NVIDIA is supplying their Pascal GPU, which may be as much as 10x faster than Maxwell for certain applications. These gains come from 3D stacked DRAM (up to 32GB of it – yikes), mixed precision capability, and the addition of the uber-fast NVlink interconnect.
NVlink will play a large role in the CORAL systems; assumedly it will be used to connect multiple processors and GPUs to each other. While NVIDIA hasn’t yet released any bandwidth or latency figures for NVlink, it’ll probably be around 5x faster than PCI gen 3.

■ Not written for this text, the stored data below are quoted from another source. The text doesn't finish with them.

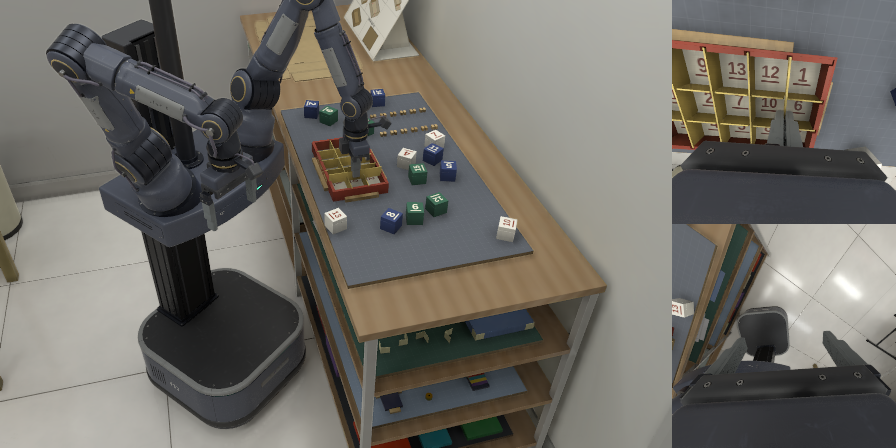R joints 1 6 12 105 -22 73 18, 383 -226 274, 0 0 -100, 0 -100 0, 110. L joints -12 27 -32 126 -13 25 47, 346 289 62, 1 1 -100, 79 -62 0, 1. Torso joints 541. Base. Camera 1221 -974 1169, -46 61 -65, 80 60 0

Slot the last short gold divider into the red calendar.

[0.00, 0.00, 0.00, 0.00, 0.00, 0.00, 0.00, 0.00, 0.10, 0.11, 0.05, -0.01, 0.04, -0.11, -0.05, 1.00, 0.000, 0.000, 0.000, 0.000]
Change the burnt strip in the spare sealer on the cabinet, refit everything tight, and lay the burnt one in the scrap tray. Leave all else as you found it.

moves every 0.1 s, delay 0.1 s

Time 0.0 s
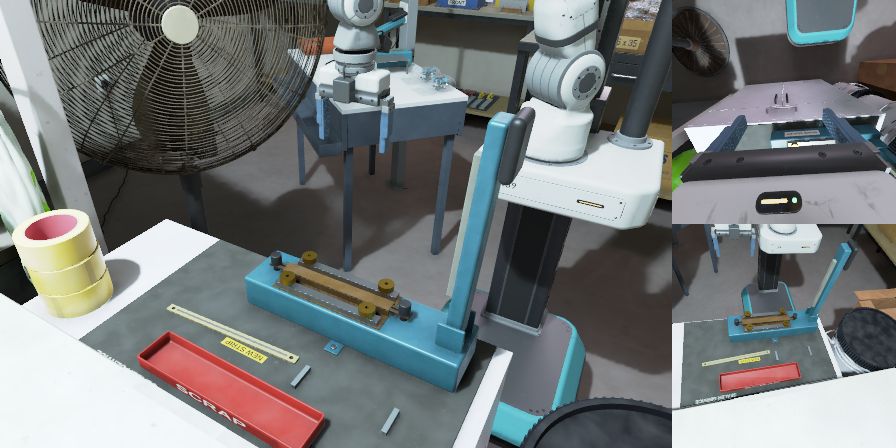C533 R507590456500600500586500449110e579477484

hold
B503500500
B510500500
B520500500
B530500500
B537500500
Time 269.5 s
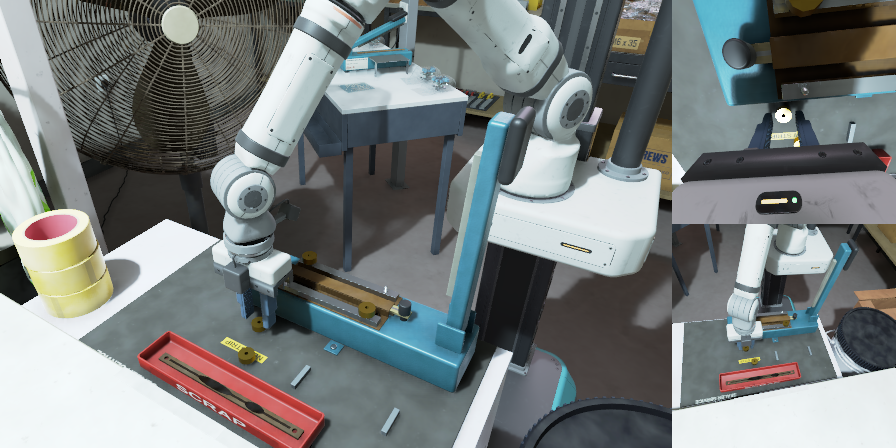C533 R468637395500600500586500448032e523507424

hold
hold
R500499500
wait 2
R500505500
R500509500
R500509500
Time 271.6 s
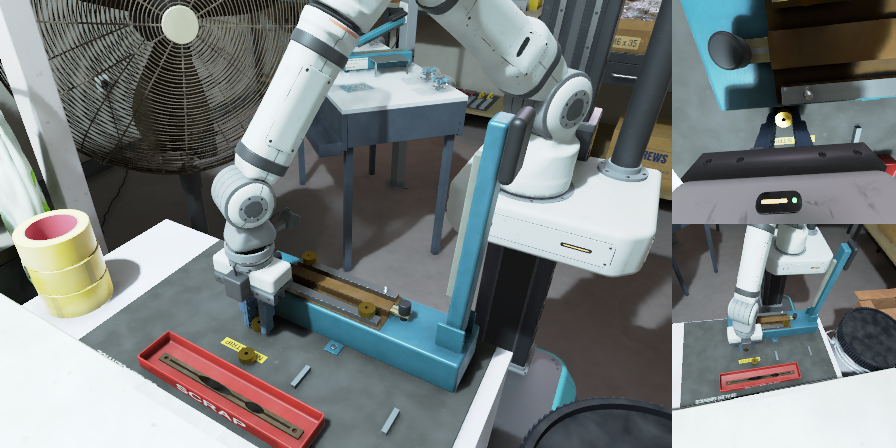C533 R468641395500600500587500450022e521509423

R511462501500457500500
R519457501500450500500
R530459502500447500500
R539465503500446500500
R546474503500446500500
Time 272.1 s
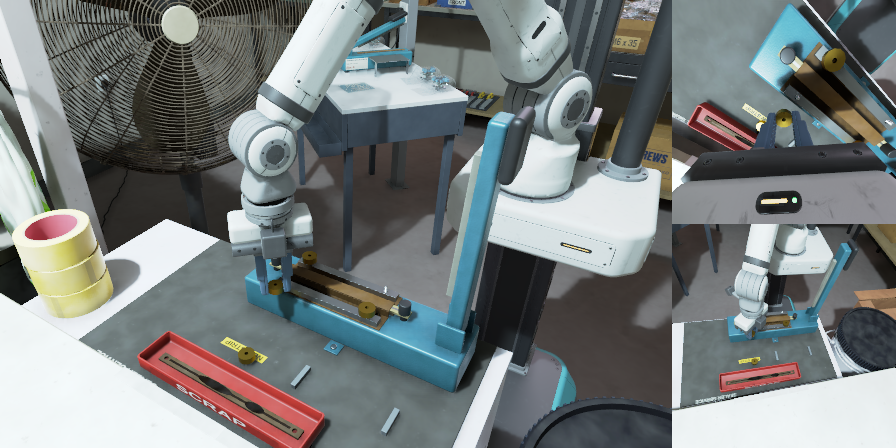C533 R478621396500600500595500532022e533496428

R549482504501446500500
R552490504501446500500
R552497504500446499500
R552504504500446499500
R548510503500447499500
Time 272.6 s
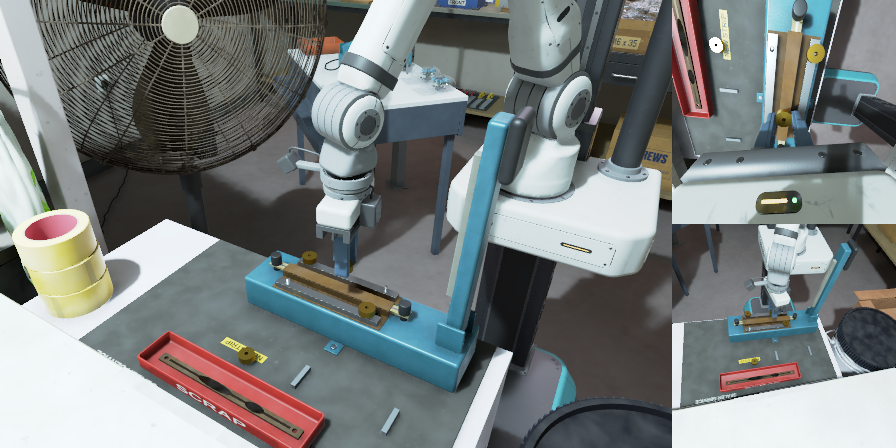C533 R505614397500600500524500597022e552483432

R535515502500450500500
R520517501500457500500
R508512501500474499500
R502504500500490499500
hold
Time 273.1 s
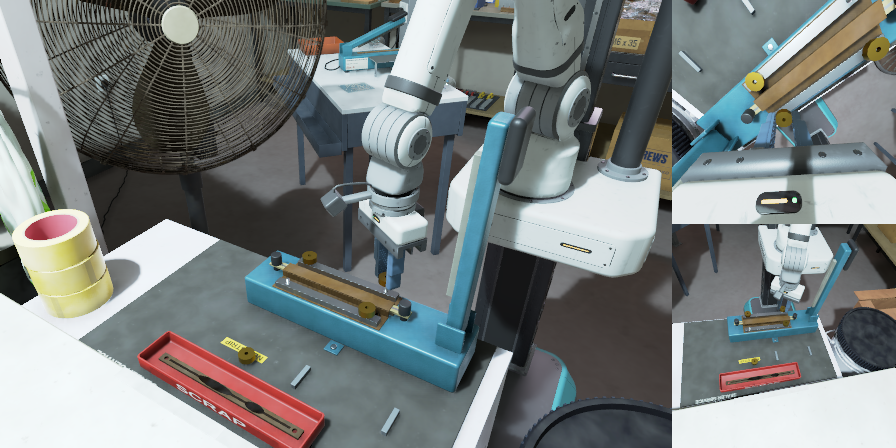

Mellanox is bringing their Infiniband I/O and switching technology on the CORAL party. This will probably include their fancy new Multi-Host technology, which allows a single NIC to host up to four systems (or components like FPGAs or GPUs), all sharing a single switch connection that can be as fast as 300Gb/sec. This can cut switch and NIC cost by as much as 45%, with little loss of potential performance.
One of the most astounding aspects of the OpenPOWER architecture is that they’re estimating that they’ll provide 5x the performance of the current Titan system, but with only 3,400 nodes (vs. Titan’s 18,688 nodes). That’s an incredible feat. It highlights the payoff from this architecture and, really, the OpenPOWER value proposition as a whole.
Future Implications?
HPC is to commercial computing as Formula 1 racing is to automobiles. The advances we see on the highest end of any technology eventually make their way down into the less rarefied air of widely used products. We’re going to see the server wars heat up again as the plucky Rebel Alliance, as represented by the OpenPOWER partners, takes on the Intel Empire. Get some popcorn and get comfy; it’s going to be quite a show.